Previous year offerings: Fall 2021, Fall 2022, Fall 2023, Fall 2024; Course feedback
Complex data can be represented as a graph of relationships between objects. Such networks are a fundamental tool for modeling social, technological, and biological systems. This course focuses on the computational, algorithmic, and modeling challenges specific to the analysis of massive graphs. By studying the underlying graph structure and its features, students are introduced to machine learning techniques and data mining tools that are apt to reveal insights on a variety of networks.
Why is Graph Mining important?
In the LLM era and beyond, graphs are emerging as a critical component of modern AI-driven systems. Many leading organizations are already investing heavily in this direction, for example:
Graph Foundation Models at Google,
Geometric Deep Learning for Neural Artifacts at NVIDIA
HOW DO LARGE LANGUAGE MODELS UNDERSTAND GRAPH PATTERNS? by Microsoft
REASONING OF LARGE LANGUAGE MODELS OVER KNOWLEDGE GRAPHS WITH SUPER-RELATIONS by MIT, Univ of Virginia.
And many more.
The global research community is also emphasizing on importance of graph-inspired research in domains such as NLP, GenAI, and LLMs, by organizing global events such as:
Learning on Graphs conference (LoG 2025)
Stanford graph workshops,
NeurIPS workshop
These ecosystems offer a wide range of research and internship opportunities (PhD/Postdoc/UG Thesis) worldwide in academia and industry.
Lectures: Mon/Wed 11 AM -12 PM and Tues 5:00 PM- 6:00 PM in room 6104.
Lab sessions: Sat 3:00 PM - 5:00 PM in room 6116.
Office contact hours: Saturday, 12:00 PM to 1:00 PM.
Course Handout: CS F426 - Graph Mining
WhatsApp group for students:
Please join the WhatsApp group by clicking the following link: https://chat.whatsapp.com/EqwrpC4I7AbEtwgcoPRUAw
Course Plan and material→ Details of learning outcomes and topics to be covered.
Previous years material→ Lecture notes or Supplementary material of previous years
Assignments and Labs→ Weekly lab assignments , Group Assignment
Announcements→ Announcements related to lectures, labs etc.
Programming in Python: All lab assignments will be in Python (using Numpy and Pytorch).
A basic knowledge of probability and statistics, matrix/vector notation, and operations.
Foundation of Machine Learning: Don’t worry if you’re new—having a little prior knowledge of ML concepts will make the journey smoother, and you’ll pick things up quickly as the course progresses.
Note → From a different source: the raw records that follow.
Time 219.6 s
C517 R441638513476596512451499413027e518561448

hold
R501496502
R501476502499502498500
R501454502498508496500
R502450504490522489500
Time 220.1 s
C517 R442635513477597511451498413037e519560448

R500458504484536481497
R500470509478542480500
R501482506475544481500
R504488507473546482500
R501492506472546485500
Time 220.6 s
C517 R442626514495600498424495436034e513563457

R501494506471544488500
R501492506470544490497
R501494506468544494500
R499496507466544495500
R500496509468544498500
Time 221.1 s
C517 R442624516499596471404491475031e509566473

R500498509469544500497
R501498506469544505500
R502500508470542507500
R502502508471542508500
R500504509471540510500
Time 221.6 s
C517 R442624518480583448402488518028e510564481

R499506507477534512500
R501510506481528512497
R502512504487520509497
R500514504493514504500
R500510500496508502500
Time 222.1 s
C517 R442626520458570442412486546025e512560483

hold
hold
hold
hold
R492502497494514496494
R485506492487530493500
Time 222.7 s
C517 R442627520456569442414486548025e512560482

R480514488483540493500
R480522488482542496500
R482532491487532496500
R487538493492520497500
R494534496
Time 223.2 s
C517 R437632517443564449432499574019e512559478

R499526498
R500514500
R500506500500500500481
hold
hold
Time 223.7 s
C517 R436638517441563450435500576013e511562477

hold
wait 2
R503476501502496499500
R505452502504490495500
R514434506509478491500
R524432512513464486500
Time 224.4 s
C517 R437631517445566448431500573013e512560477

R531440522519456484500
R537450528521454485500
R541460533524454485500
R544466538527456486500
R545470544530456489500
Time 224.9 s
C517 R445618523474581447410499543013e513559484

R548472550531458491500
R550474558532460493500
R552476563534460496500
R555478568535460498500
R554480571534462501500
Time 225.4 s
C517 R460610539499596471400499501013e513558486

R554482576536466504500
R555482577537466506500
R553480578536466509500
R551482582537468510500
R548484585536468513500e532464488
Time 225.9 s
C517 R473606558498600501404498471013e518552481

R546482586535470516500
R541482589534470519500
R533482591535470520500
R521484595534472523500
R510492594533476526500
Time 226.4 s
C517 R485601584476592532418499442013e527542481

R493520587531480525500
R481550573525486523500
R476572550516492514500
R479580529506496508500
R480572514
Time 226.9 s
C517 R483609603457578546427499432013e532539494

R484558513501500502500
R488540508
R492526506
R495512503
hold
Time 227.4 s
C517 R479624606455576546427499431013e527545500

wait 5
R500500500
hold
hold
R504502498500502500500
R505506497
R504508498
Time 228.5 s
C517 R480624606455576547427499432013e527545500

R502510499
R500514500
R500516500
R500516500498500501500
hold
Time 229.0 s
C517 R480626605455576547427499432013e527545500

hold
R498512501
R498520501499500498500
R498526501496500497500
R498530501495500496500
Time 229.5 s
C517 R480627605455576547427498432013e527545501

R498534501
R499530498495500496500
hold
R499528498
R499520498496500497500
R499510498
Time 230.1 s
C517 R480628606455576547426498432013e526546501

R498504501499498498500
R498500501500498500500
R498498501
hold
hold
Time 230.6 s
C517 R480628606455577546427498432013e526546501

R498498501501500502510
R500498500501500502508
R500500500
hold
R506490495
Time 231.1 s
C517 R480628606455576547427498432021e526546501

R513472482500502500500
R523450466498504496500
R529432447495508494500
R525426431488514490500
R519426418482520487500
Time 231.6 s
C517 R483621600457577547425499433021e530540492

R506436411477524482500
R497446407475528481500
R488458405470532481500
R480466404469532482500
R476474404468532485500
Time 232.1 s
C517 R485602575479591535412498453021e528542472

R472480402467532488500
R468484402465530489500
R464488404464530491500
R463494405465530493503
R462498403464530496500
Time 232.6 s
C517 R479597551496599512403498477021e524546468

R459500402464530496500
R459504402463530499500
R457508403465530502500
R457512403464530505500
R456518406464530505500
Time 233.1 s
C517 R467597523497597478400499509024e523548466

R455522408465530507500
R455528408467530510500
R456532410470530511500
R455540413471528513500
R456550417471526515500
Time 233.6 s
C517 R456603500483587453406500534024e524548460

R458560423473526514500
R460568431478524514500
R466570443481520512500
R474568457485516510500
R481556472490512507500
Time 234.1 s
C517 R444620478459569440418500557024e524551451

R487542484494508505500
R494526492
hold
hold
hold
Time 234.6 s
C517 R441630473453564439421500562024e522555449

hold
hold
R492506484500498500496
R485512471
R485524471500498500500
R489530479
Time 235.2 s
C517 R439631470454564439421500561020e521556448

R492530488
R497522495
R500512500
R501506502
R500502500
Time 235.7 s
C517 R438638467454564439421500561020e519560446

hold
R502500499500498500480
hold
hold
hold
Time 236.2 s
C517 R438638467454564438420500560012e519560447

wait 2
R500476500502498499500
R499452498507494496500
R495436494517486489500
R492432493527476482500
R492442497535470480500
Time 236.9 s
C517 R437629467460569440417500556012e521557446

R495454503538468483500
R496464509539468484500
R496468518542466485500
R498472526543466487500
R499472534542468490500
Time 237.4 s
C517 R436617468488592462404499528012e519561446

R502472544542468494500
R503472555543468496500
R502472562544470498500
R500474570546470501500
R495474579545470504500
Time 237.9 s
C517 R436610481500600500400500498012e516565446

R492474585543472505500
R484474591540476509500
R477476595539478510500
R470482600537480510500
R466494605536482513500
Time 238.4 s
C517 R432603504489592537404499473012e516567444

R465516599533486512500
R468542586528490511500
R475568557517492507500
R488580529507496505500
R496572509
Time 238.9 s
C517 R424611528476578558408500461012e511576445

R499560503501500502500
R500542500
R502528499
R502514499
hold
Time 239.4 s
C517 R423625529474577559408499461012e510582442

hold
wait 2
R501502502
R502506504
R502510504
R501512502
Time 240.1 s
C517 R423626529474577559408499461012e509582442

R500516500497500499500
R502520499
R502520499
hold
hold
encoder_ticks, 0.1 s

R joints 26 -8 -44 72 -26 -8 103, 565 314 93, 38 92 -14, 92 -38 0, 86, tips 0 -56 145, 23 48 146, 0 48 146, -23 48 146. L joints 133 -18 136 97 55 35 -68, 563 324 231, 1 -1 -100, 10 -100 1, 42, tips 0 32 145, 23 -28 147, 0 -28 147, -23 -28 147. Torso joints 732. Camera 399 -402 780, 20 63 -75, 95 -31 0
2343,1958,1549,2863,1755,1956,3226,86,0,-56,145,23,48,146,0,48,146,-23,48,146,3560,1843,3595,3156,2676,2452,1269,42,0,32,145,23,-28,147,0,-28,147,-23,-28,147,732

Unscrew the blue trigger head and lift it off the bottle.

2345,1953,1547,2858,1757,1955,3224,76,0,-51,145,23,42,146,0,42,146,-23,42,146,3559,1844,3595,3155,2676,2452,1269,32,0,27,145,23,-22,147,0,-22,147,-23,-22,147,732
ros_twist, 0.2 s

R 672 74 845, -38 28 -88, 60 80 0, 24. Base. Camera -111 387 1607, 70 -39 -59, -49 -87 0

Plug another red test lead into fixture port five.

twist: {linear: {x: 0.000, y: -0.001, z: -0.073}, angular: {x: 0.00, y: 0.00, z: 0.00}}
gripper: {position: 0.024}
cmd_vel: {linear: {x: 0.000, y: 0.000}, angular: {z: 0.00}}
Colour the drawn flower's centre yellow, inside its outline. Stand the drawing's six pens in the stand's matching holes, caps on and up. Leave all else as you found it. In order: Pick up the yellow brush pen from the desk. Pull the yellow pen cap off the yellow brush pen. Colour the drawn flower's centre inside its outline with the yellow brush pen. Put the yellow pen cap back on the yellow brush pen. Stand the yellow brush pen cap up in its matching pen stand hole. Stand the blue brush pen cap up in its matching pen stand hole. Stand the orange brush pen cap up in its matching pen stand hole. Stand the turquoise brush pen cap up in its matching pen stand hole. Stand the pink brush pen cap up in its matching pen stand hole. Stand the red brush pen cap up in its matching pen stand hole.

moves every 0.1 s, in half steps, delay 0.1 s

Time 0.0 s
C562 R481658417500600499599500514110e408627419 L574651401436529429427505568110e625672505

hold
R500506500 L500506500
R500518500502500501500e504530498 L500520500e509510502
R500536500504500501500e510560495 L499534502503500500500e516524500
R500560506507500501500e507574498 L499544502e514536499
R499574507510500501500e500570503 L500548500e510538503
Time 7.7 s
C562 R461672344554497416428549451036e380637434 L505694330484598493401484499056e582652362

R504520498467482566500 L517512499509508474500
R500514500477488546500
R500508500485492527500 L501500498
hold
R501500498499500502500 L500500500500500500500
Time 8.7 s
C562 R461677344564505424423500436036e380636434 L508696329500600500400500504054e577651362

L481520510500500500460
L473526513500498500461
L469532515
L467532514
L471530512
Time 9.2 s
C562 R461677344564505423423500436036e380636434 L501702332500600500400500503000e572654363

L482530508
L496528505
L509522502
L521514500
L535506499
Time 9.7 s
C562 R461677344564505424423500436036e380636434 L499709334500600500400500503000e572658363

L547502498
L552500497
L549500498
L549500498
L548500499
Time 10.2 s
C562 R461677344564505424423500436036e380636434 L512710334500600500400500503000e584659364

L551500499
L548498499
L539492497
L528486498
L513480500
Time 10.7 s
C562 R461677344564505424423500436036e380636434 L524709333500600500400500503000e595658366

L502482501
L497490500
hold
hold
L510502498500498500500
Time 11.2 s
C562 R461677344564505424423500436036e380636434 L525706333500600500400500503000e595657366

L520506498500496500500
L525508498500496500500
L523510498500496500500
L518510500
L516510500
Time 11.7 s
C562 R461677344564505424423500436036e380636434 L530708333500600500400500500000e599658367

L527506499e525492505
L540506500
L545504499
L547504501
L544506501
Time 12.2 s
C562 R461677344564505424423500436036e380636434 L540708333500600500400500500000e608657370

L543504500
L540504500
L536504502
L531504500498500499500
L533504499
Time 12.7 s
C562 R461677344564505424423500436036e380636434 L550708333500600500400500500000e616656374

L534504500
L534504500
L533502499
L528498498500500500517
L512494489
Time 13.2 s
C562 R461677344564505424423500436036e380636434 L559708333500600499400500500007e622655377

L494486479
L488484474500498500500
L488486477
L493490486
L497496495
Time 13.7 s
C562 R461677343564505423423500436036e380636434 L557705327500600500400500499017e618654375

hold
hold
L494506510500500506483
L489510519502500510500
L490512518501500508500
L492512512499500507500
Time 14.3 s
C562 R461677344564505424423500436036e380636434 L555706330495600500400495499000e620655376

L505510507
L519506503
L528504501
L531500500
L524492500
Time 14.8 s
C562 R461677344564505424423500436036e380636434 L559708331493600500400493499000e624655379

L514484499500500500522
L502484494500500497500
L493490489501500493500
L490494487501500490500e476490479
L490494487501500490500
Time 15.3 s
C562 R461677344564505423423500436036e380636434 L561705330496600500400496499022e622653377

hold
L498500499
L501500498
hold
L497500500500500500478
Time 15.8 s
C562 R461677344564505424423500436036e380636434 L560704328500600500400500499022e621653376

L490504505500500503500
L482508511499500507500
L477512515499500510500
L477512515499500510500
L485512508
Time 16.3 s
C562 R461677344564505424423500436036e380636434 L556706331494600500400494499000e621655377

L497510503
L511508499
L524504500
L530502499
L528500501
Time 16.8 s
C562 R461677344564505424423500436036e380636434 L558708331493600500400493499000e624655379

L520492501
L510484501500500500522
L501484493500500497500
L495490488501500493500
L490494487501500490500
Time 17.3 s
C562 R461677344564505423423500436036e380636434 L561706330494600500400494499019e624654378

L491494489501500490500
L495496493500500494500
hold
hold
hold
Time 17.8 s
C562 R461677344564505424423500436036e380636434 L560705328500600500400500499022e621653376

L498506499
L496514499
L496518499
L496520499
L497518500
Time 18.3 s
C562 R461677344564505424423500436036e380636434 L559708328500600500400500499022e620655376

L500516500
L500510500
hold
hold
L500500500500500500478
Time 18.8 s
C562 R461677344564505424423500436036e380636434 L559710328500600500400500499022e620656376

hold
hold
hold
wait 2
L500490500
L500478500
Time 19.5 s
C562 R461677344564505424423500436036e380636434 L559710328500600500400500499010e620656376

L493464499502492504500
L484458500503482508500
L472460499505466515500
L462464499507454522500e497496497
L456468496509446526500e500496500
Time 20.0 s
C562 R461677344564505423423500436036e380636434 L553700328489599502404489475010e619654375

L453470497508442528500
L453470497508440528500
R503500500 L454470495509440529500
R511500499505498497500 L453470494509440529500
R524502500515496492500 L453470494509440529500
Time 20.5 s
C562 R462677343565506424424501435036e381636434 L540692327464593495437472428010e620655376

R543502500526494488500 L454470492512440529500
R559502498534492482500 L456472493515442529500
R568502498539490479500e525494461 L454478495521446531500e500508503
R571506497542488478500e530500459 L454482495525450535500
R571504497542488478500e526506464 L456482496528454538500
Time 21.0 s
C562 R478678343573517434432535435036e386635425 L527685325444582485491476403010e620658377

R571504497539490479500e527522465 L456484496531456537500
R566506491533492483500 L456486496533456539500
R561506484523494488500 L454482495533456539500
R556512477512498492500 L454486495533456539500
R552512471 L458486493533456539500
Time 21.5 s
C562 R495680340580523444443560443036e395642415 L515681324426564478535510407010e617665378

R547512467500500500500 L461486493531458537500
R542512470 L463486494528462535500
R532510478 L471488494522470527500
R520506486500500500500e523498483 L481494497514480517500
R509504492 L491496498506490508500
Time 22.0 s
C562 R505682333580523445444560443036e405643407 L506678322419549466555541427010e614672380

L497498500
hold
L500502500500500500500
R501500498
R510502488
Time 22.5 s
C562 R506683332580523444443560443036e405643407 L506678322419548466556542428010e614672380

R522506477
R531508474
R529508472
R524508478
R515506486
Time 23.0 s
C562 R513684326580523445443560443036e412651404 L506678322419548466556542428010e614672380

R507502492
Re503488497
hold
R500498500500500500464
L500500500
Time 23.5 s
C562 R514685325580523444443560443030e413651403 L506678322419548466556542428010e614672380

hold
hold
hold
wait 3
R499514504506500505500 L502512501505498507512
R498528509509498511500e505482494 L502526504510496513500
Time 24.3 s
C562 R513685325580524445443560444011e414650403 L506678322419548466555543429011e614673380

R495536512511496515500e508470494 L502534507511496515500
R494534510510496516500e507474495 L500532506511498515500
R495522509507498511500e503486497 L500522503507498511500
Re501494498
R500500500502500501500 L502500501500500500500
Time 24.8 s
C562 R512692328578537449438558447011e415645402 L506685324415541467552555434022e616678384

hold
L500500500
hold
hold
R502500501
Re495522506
A short quiz on ML concepts to brush up on your concepts: Try Quiz
A few resources to brush up on ML concepts are given below:
Supervised learning: NPTEL video, Notes by Google
Unsupervised learning: NPTEL video
Classification: Video
Clustering:
K-Means: Video
❓ Frequently Asked Questions
● Why is this a 4-credit course?
This course falls under the category of advanced machine learning. The combination of rigorous theory, regular weekly programming labs, and semester-long research-style projects significantly broadens the learning outcomes compared to those of a standard 3-credit elective. In addition, the course was intentionally designed as a 4-credit offering to make it suitable and accessible for postgraduate students.
● Is it harder than other 3-credit elective courses?
In my opinion, not. Most CS electives, including many 3-credit courses, have already adopted similar assessment components—a combination of theory, lab work, and a semester-long project. This is essential to ensure that students gain exposure not only to theoretical concepts but also to practical implementation and real-world problem-solving skills.
In that sense, this course follows a balanced evaluation structure, allowing students to leverage both their theoretical understanding and coding skills. Students who have a strong interest in either of these aspects generally find the course quite manageable and often perform very well. The difference here is not difficulty, but rather the breadth and depth of engagement with the subject.
● Do I need prior knowledge?
Basic Class 12 mathematics (linear equations, differentiation, probability) is sufficient. A basic understanding of machine learning concepts is also beneficial. Resource links covering fundamental machine learning concepts are provided in the Prerequisites tab above.
● Which programming language is used?
Python. Familiarity with arrays, matrices, and basic data structures is enough. Libraries such as NetworkX and SciPy will be introduced during the course.